DEVELOPMENT AND APPLICATION OF NOVEL DIAGNOSTICS TO PROBE DYNAMICALLY COMPRESSED MATERIALS
- Author(s): Ali, Suzanne
- Advisor(s): Jeanloz, Raymond
- Saykally, Richard
- et al.
Two particular experimental approaches have been experiencing increased interest, that of dynamic spectroscopy and that of 2D measurements. The first allows us to obtain a better understanding of the electronic and chemical processes taking place under shock loading while the second provides a detailed view into the microscopic and macroscopic heterogeneities which directly influence material behavior and have been difficult to identify in the bulk material. In order to better understand these behaviors and their origins, two approaches have been utilized. A novel dynamic broadband optical reflectivity diagnostic was developed to probe changes in material properties on the scale of electronic structure and an existing, but only recently developed high resolution velocimetry system was used to observe the aforementioned changes on larger, microstructural scales.

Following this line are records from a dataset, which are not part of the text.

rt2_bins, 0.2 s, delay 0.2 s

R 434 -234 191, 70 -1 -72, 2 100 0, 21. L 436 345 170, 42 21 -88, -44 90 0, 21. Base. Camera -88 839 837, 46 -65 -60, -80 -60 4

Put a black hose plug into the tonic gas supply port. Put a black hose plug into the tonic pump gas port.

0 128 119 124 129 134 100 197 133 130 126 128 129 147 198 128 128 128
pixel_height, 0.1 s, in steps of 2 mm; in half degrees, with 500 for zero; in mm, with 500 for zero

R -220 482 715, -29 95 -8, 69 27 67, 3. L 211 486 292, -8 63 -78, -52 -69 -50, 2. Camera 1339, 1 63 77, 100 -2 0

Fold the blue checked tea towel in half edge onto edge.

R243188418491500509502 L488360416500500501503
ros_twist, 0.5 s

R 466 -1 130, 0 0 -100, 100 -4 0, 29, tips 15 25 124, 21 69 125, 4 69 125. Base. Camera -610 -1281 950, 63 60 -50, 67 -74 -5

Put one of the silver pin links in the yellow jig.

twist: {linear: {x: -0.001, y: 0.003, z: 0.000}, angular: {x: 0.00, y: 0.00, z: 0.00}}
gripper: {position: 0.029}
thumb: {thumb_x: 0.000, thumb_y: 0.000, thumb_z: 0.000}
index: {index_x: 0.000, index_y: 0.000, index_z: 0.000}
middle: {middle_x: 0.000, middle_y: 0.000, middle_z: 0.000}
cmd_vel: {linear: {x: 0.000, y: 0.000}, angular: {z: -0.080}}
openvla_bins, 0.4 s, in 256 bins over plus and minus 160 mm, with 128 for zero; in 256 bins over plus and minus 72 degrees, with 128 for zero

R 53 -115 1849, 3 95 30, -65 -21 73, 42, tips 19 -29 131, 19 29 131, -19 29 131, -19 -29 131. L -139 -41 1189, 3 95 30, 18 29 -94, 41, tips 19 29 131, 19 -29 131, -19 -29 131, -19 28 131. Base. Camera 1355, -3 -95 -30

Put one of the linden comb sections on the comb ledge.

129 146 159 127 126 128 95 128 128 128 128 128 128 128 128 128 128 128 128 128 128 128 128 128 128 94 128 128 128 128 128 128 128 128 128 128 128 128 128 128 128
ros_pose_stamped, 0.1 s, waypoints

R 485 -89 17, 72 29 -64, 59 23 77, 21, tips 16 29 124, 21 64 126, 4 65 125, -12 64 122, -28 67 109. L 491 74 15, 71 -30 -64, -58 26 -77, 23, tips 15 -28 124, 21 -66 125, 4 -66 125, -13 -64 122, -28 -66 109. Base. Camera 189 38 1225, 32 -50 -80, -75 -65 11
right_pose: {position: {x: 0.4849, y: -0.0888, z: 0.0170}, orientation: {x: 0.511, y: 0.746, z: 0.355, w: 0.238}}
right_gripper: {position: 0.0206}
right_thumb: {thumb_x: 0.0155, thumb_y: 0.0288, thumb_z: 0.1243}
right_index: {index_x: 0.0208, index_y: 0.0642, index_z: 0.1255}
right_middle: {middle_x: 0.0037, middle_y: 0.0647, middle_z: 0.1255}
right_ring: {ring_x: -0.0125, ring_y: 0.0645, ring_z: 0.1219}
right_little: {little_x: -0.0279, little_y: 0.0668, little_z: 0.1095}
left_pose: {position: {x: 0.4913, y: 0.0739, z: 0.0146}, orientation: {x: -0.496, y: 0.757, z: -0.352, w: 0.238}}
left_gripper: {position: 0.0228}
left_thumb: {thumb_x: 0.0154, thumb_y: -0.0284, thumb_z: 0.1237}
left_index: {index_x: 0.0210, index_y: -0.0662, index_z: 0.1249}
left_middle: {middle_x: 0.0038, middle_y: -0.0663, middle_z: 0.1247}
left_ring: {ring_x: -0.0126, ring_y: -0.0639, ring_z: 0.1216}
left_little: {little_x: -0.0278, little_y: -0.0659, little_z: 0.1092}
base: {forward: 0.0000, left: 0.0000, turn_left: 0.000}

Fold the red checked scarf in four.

In order to expand understanding of the chemical and mechanical responses of condensed matter to dynamic shock compression two projects were undertaken. The first was the development of a broadband optical reflectivity diagnostic with both time and wavelength resolution. The Shock Wave Optical Reflectivity Diagnostic (SWORD) has enabled us to study the dynamic optical reflectivity in shocked samples over the visible and near-infrared, across a time span of nanoseconds and with a resolution of 0.5 ns and 10 nm. Laser velocimetry was used in tandem with the SWORD to determine kinematic properties of the shocked samples, such as pressure and density. This novel diagnostic has been applied to the semiconductor-to-metal transition in single-crystal germanium and used to observe both a general reflectivity increase on metallization and a wavelength dependent response as a function of pressure.
The second project involved the application of the recently developed two dimensional Velocity Interferometry System for Any Reflector (2D VISAR, alternatively Janus High Resolution Velocimeter, JHRV) to study anisotropic shock wave propagation and dynamic heterogeneous deformation and fracture in diamond. In combination with the aforementioned laser velocimetry (also VISAR), we have obtained velocity histories and two-dimensional velocity maps and images of the shocked target at various time points after breakout. Significant anisotropy in both the elastic and inelastic waves was observed in single-crystal diamond samples. Characteristic length scales for the fracture of polycrystalline diamond samples of varying grain size were also determined.